Here, defendant City of Long Beach has made a prima facie demonstration that it is entitled to summary judgment as a matter of law. In opposition, counsel for plaintiff submits an affirmation in opposition to the defendant City of Long Beach's motion. However, this document is not in proper form or admissible and cannot be considered by this court since it was not subscribed and affirmed to be true under penalties of perjury (Barouh v Law Offices of Jason L. Abelove, 131 A.D.3d 988, 991 [2d Dept 2015]). Rather, counsel affirms on "information and belief," which is insufficient to raise and issue of fact.
[Additionally, ] "[a] complaint is required to contain statements of sufficient particularity to give the court and the parties notice of the transactions and occurrences intended to be proved, along with the material elements of each cause of action (CPLR 3013). While "material facts" need no longer be pleaded '.. . under the (Civil Practice Law and Rules), the statements in pleadings are still required to be factual, that is, the essential facts required to give 'notice' must be stated.' (Foley v. D'Agostino, 21 A.D.2d 60, 63). A complaint is insufficient if based solely on conclusory statements, unsupported by factual allegations (Taylor v. State of New York, 36 A.D.2d 878). The test to be applied to the sufficiency of pleadings is not whether the complaint has stated a cause of action but rather, upon examination of the four corners of the pleading, do the factual allegations contained therein indicate the existence of a cause of action (Guggenheimer v. Ginzburg, 43 N.Y.2d 268). Using this yard stick, and accepting those factually supported allegations in plaintiffs complaint as true, he has failed to state a cause of action against defendant......”(Melito v Mut. Indent. Ins. Co., 73 A.D.2d 819, 820 [4th Dept 1979]).

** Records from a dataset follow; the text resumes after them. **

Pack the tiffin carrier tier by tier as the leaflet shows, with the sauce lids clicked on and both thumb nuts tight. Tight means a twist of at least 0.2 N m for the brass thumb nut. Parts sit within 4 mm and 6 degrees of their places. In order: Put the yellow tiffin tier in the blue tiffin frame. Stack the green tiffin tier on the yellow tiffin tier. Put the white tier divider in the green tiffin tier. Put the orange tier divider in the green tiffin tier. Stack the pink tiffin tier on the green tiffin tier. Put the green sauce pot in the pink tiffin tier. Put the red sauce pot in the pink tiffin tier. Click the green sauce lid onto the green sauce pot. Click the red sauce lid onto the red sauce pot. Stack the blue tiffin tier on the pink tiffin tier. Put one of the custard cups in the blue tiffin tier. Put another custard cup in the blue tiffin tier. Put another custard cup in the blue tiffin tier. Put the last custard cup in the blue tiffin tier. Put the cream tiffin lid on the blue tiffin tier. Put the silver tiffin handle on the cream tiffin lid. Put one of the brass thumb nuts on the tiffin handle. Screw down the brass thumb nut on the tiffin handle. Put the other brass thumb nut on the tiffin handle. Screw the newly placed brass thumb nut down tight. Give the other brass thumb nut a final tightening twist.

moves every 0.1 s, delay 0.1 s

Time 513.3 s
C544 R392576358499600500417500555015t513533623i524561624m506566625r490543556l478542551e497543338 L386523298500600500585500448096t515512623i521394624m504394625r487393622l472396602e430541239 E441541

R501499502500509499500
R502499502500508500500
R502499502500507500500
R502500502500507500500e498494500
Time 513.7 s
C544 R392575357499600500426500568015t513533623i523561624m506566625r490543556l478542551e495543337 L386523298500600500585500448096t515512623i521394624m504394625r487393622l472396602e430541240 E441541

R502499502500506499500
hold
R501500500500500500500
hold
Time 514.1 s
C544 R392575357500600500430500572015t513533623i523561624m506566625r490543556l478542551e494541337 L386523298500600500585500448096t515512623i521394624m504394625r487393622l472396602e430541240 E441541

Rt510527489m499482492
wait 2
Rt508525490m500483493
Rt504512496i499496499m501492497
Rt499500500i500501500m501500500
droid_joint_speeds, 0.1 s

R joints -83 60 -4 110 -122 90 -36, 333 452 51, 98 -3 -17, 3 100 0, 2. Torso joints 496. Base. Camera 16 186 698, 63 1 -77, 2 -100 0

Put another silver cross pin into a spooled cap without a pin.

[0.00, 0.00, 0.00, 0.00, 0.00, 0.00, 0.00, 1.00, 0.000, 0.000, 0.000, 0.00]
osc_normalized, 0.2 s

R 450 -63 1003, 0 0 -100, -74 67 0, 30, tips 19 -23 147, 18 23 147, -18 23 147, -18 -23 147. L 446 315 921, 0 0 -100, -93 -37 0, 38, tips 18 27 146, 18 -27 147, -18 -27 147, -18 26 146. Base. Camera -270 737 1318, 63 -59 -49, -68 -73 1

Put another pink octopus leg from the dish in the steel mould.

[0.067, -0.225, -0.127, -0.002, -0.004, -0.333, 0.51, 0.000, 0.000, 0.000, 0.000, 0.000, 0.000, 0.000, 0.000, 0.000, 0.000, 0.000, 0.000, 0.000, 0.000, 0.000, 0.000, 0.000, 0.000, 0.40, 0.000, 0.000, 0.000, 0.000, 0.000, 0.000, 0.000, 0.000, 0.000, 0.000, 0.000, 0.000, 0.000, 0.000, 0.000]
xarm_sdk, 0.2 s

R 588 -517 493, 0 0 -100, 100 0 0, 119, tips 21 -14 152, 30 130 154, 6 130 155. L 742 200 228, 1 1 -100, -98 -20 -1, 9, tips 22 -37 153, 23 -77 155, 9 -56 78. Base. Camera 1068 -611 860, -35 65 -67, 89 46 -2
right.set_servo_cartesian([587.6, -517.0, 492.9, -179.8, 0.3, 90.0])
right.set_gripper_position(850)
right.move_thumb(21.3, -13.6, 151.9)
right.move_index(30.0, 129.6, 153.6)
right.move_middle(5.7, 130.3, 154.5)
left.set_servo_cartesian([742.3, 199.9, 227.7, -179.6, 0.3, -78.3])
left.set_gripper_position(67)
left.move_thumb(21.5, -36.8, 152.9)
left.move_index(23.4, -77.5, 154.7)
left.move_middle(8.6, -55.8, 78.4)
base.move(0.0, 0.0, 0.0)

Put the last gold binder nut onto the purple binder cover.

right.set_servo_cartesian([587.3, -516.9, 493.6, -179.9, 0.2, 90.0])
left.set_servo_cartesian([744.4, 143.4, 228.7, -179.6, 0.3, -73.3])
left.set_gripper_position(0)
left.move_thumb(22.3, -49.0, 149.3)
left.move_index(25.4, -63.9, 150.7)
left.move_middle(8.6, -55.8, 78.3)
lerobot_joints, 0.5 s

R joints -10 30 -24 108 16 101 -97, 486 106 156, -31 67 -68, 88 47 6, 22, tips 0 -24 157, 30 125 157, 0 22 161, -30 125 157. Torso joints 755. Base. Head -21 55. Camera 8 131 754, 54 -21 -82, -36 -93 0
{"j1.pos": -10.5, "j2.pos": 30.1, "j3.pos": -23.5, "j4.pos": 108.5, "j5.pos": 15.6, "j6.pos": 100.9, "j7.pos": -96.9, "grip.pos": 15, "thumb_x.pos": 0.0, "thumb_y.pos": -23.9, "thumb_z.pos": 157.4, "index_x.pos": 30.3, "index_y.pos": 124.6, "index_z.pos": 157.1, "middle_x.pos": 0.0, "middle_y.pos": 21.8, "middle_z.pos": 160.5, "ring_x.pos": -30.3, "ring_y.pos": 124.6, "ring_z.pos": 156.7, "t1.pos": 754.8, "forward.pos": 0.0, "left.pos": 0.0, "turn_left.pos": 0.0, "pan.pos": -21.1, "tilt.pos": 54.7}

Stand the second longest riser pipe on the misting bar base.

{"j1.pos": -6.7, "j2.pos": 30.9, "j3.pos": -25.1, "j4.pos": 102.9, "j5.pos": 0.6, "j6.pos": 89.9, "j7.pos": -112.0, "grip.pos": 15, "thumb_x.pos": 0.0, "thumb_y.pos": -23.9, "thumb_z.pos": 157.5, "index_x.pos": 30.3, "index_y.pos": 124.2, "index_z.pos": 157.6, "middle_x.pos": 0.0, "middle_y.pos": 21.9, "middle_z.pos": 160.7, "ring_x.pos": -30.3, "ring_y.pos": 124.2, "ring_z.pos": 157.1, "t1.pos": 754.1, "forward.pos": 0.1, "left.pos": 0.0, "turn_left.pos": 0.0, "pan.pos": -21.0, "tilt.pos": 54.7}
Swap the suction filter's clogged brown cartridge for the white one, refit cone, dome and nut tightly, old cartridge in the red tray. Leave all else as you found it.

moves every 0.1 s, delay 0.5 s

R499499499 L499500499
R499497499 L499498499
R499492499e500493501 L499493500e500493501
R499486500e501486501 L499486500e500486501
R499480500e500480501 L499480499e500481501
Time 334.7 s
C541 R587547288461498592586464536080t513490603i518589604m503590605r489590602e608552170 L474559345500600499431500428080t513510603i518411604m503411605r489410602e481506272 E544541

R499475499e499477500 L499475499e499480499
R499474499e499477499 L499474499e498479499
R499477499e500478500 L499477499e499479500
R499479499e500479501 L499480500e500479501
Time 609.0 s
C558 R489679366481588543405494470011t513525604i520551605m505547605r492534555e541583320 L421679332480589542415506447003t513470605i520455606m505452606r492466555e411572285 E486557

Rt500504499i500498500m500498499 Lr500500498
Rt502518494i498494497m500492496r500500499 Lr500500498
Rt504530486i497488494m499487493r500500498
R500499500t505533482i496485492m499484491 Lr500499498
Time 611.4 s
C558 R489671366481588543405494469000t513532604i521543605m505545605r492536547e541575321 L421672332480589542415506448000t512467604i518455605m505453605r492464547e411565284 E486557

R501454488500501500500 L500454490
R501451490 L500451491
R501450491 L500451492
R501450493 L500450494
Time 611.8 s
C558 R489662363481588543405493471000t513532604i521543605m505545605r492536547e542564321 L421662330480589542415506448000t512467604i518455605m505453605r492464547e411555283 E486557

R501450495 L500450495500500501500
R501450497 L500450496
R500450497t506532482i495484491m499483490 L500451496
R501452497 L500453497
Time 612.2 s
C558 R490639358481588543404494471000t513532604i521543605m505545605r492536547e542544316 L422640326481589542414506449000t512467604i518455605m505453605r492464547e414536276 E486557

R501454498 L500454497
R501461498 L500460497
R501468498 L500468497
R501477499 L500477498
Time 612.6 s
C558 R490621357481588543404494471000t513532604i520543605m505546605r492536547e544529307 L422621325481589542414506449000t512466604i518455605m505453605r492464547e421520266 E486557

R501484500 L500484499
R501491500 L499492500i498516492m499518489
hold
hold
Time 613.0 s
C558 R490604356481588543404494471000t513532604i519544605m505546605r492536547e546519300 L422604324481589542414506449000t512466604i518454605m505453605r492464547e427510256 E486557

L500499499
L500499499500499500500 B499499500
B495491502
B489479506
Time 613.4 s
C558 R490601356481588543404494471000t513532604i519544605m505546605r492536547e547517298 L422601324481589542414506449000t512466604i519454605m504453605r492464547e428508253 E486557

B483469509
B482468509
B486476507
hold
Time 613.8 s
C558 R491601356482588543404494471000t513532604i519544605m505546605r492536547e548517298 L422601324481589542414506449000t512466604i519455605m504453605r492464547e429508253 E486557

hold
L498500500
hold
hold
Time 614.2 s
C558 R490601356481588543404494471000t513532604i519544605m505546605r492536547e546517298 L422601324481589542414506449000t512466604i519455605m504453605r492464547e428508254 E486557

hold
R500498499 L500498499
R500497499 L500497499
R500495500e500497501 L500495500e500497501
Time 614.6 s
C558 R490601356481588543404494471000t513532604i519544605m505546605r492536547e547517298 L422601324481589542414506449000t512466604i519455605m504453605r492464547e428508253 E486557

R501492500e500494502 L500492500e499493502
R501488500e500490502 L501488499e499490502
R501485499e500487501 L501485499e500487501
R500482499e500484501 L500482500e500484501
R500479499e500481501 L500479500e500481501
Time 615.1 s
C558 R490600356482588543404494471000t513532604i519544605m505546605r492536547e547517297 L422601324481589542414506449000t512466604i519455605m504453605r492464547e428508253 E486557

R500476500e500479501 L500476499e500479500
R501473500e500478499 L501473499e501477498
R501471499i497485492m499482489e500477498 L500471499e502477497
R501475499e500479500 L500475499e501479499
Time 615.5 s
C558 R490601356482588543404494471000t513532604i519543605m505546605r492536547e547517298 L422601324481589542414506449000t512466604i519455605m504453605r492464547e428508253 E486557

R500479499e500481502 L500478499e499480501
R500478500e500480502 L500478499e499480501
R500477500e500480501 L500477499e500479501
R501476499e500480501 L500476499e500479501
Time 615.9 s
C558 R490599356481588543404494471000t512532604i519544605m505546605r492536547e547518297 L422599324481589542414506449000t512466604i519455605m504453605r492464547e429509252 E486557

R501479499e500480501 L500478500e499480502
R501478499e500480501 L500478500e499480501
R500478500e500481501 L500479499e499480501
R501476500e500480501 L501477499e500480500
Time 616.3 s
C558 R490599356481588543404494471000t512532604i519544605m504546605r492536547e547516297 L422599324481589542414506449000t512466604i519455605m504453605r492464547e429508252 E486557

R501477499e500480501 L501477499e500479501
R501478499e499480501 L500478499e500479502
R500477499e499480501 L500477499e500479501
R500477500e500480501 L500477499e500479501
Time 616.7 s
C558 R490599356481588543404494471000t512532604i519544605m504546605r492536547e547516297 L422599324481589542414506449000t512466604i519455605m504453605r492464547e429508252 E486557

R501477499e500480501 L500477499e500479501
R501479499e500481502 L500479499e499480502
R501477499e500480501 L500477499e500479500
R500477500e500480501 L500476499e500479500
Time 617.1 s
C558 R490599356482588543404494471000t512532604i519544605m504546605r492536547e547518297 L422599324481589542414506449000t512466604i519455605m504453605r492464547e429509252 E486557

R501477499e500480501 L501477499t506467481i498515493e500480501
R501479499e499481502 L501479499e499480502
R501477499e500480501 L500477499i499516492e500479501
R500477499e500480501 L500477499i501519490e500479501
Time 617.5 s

Here, the complaint states only that the City of Long Beach is a municipal entity. All allegations concerning ownership, management, and control of the school are asserted with respect to the school district. Despite plaintiffs assertion that it is "unclear what the actual legal relationship is between the City of Long Beach and the School District," the complaint fails to actually allege control or wrongdoing by the City. Moreover, the school district has answered and appears to be its own juridical entity.
Therefore, the motion is granted and the complaint against the City of Long Beach is dismissed due to plaintiffs' failure to state a cause of action against that entity.
This constitutes the decision and order of this Court. All applications not specifically addressed herein are denied.